Using AI Technologies To Solve Software Security Challenges

Open Access
- Author:
- Wang, Haizhou
- Graduate Program:
- Informatics
- Degree:
- Doctor of Philosophy
- Document Type:
- Dissertation
- Date of Defense:
- September 23, 2024
- Committee Members:
- Dongwon Lee, Professor in Charge/Director of Graduate Studies
Peng Liu, Chair & Dissertation Advisor
Minghui Zhu, Outside Unit & Field Member
Sharon Huang, Major Field Member
Suhang Wang, Major Field Member - Keywords:
- Large Language Model
Artificial Intelligence
Software Security
Reverse Engineering
Deep Learning
Information Security - Abstract:
- Artificial intelligence (AI) has been a trending topic in recent years due to the technical breakthroughs in computer vision (CV) and natural language processing (NLP) where many tasks are nearly impossible to be solved by traditional engineering and algorithmic efforts, due their difficulties in generalizing patterns.
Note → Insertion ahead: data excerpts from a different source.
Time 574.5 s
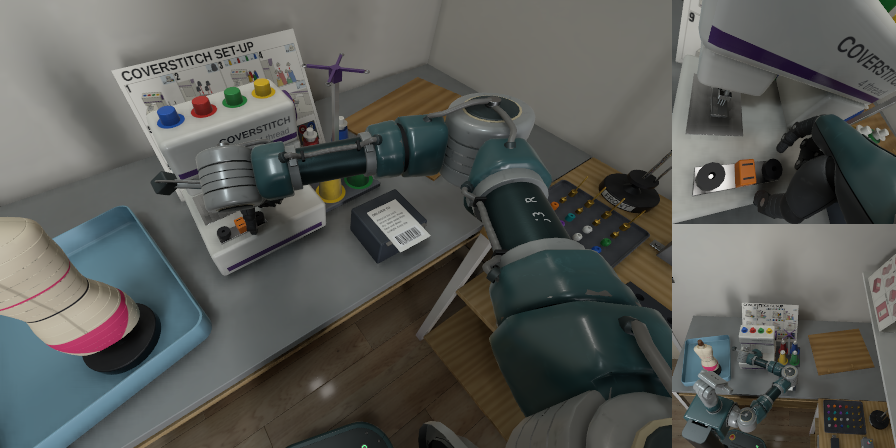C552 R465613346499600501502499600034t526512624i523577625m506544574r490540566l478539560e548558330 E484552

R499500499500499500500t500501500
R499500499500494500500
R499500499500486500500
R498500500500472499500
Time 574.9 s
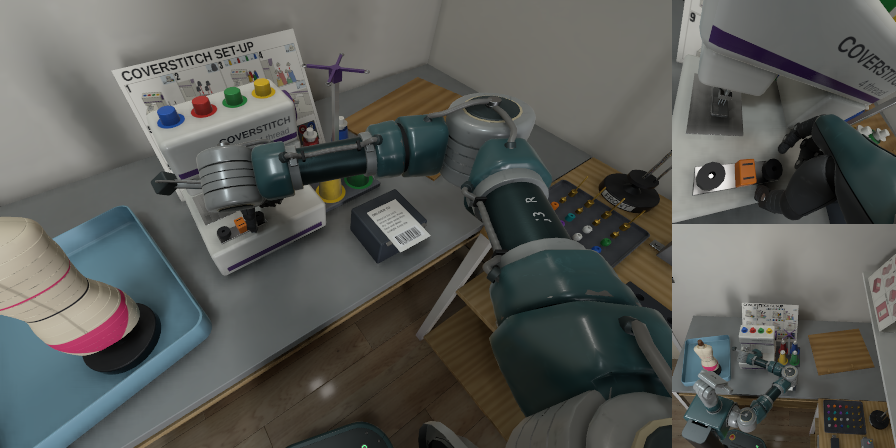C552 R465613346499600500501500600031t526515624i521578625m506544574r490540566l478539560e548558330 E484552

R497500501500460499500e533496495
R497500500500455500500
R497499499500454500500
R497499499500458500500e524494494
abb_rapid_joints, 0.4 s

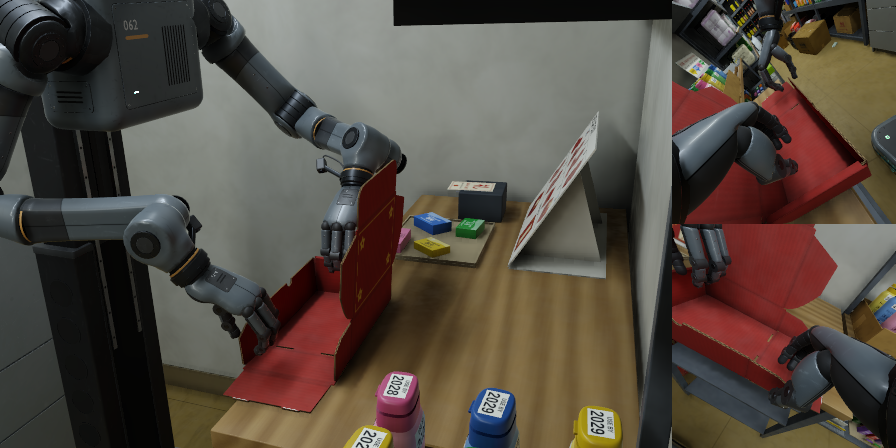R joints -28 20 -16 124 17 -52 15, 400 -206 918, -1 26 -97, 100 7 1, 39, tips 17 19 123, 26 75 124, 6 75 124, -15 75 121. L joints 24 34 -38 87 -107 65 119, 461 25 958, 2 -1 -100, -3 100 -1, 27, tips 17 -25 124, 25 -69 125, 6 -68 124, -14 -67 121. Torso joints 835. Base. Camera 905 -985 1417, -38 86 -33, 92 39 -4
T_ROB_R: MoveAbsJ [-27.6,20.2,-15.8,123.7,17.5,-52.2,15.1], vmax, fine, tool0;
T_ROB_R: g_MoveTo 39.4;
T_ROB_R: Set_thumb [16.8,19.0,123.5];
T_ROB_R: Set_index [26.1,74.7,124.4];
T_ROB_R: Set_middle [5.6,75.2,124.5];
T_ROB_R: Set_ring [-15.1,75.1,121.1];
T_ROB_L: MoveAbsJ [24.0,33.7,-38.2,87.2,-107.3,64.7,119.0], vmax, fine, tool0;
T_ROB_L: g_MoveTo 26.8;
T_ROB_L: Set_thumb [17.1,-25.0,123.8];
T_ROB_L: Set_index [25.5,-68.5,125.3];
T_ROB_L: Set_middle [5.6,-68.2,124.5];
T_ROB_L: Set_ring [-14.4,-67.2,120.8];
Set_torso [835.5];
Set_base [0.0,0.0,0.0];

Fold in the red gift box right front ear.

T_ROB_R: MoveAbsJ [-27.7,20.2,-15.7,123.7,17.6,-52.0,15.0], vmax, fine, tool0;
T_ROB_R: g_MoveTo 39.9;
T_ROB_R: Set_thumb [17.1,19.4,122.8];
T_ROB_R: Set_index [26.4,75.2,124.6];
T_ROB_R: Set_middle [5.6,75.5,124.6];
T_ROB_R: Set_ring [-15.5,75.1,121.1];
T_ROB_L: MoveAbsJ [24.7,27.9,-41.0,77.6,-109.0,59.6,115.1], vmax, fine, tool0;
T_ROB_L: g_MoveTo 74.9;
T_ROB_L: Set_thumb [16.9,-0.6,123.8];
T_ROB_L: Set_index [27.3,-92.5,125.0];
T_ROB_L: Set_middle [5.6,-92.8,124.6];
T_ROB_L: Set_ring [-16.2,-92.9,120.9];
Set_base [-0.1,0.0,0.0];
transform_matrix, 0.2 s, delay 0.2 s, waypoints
In the field of software security, such tasks are not uncommon. For example, many tasks require high-level semantic program comprehension, such as code clone detection and logic bug detection. These tasks are similar to NLP tasks to a certain extent, so that existing methods such as static or dynamic program analysis are very ineffective in understanding the programs in terms of the business logic. For another example, information and data available in many software security tasks such as reverse engineering are not human-friendly, which may lead to generating explicit rules or heuristics extremely challenging. Therefore, it is crucial to explore what tasks in software security could be solved or solved better using modern AI technologies. In this dissertation, we aim to adopt AI technologies in three software security sub-fields: exploitation defense, vulnerability analysis and reverse engineering. In particular, we have researched three problems: 1) defending return-oriented-programming (ROP) attacks using deep learning, 2) finding user privilege related (UPR) variables using LLM workflow, and 3) pinpoint the implementation of anti dynamic analysis techniques in the binary program using LLM. The common characteristics of all three problems are the fuzziness of input and the difficulty to generalize common patterns, which are the key motivations of us adopting AI technologies and data driven methods.